Dalam kasus 24 gereja di Aceh Singkil, pelarangan dilakukan oleh Pemerintah Kabupaten Aceh Singkil atas desakan sebagian masyarakat yang menolak keberadaan gereja.
Kemudian pada tahun 2016, Komnas HAM menemukan adanya aturan baru di Provinsi Aceh berupa Qanun No.4 tahun 2016 tentang Pedoman Pemeliharaan Kerukunan Umat Beragama dan Pendirian Rumah Ibadah.
Dalam aturan ini terdapat beberapa ketentuan tambahan dalam prosedur pendirian rumah ibadah yang tidak diatur dalam Peraturan Bersama Menteri Agama dan Menteri Dalam Negeri (PBM) Nomor 8 dan 9 tahun 2006 tentang Tata Cara Pendirian Rumah Ibadah.
Aturan tambahan tersebut antara lain, pertama, rekomendasi tertulis Camat.
Kedua, rekomendasi tertulis dari Keuchik (Lurah) setelah bermusyawarah dengan tuha peut. Ketiga, daftar nama pengguna tempat ibadah sebanyak 140 orang.
(Baca: Pelanggaran Kebebasan Beragama Turun pada Triwulan Pertama 2017)
Keempat, dukungan dari masyarakat setempat minimal 110 orang. Kelima, rekomendasi tertulis dari Imuem Mukim, dan keenam, susunan panitia pembangunan dikeluarkan oleh pejabat berwenang.
Selain itu, Qanun ini juga menyatakan bahwa semua ketentuan tentang persyaratan pendirian tempat ibadah tidak berlaku untuk pendirian tempat ibadah umat Islam.
Pelanggaran atas hak beragama dan berkeyakinan paling parah dialami Jemaat Ahmadiyah Indonesia (JAI).
Komnas HAM mencatat setidaknya telah terjadi pelanggaran hak asasi warga JAI di 12 daerah.
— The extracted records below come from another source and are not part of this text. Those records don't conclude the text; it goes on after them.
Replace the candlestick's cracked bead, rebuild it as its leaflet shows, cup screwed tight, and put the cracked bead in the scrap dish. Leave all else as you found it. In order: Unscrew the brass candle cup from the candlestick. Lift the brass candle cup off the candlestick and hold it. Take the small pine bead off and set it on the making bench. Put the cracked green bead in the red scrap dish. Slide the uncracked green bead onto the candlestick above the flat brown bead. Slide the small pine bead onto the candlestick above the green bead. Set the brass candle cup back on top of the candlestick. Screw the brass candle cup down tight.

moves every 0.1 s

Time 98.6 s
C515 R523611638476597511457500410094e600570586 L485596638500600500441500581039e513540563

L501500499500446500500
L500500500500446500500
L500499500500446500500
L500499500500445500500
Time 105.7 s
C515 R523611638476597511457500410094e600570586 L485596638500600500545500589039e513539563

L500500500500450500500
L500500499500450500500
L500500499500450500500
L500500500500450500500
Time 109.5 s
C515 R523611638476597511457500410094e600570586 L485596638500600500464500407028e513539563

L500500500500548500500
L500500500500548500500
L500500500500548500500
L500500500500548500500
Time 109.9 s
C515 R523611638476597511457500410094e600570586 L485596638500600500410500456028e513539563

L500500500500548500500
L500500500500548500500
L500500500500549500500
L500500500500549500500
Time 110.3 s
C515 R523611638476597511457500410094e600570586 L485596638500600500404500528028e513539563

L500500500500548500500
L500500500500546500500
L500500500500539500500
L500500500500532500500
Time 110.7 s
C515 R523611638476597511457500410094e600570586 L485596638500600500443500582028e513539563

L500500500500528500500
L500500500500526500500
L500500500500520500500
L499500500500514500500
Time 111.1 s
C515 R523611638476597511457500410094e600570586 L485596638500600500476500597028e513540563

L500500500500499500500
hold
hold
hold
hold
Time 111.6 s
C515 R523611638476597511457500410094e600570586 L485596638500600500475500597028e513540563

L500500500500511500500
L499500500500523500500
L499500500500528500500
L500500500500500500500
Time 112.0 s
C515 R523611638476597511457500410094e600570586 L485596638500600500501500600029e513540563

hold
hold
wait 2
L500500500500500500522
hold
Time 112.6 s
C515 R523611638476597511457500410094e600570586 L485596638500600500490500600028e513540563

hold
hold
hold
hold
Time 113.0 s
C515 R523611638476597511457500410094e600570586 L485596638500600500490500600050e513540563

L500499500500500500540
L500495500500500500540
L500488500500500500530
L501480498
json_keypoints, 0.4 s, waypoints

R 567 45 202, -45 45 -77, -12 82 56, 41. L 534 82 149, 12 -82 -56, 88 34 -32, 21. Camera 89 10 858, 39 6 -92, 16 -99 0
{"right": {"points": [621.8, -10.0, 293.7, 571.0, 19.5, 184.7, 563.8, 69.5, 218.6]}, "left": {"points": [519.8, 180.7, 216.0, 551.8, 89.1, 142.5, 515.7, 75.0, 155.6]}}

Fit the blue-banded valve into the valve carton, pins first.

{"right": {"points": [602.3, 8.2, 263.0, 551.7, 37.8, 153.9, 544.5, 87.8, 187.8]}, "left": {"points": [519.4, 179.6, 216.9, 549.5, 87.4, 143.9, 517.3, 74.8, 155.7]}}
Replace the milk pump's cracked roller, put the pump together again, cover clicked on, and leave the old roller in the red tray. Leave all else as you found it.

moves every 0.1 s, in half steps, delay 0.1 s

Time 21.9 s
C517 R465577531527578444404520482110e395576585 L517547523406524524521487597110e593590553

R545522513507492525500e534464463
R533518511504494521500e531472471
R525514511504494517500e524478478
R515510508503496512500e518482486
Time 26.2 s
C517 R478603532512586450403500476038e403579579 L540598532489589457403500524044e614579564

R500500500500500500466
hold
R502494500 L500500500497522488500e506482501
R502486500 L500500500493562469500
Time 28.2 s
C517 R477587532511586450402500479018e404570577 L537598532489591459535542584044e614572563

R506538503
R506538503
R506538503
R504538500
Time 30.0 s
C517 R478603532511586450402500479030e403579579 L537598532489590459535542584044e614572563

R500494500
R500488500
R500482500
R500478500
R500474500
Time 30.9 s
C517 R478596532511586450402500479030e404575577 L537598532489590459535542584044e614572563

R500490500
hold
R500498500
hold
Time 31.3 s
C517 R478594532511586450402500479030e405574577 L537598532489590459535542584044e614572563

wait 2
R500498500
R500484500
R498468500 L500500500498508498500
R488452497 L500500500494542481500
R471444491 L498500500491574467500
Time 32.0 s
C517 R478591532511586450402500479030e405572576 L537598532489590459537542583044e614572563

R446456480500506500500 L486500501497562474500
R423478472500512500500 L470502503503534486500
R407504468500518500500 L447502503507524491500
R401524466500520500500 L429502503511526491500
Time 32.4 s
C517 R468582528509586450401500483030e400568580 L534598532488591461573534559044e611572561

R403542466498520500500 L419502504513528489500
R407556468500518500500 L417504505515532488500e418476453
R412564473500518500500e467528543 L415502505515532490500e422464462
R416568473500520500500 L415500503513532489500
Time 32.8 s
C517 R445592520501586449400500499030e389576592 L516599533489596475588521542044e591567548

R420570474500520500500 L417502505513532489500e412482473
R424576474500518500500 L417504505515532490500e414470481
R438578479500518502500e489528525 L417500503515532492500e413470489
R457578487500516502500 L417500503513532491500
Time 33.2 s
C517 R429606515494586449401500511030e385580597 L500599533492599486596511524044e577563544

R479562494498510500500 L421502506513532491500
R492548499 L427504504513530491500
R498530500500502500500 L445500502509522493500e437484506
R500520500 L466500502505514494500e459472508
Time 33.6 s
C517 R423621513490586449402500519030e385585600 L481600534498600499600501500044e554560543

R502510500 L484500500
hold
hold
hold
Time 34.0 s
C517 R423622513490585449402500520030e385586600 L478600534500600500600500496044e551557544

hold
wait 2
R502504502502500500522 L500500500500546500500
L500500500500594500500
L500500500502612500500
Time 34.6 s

Sebagian besar pelanggaran tersebut dilegitimasi oleh peraturan daerah, seperti Peraturan Gubernur No. 12 tahun 2011 tentang Larangan Kegiatan JAI di Jawa Barat dan Peraturan Wali Kota Banjar No. 10 tahun 2011 tentang Penanganan JAI di Kota Banjar.
Pada 22 Maret 2016, Komnas HAM menerima pengaduan dari warga JAI di Subang tentang pelarangan ibadah.
Menurut pengadu, Lurah Sukamelang dan Camat Subang telah menerbitkan kebijakan yang melarang aktivitas JAI serta memerintahkan penghentian pembangunan masjid JAI.
(Baca: Komnas HAM: Pemkot Depok Tak Gubris Teguran Terkait Penyegelan Masjid Ahmadiyah)
Pemkab Kuningan juga pernah menerbitkan kebijakan yang membatasi aktivitas warga JAI, mendiskriminasi pelayanan KTP dan perkawinan di KUA yang mensyaratkan adanya surat pernyataan keluar dari Ahmadiyah.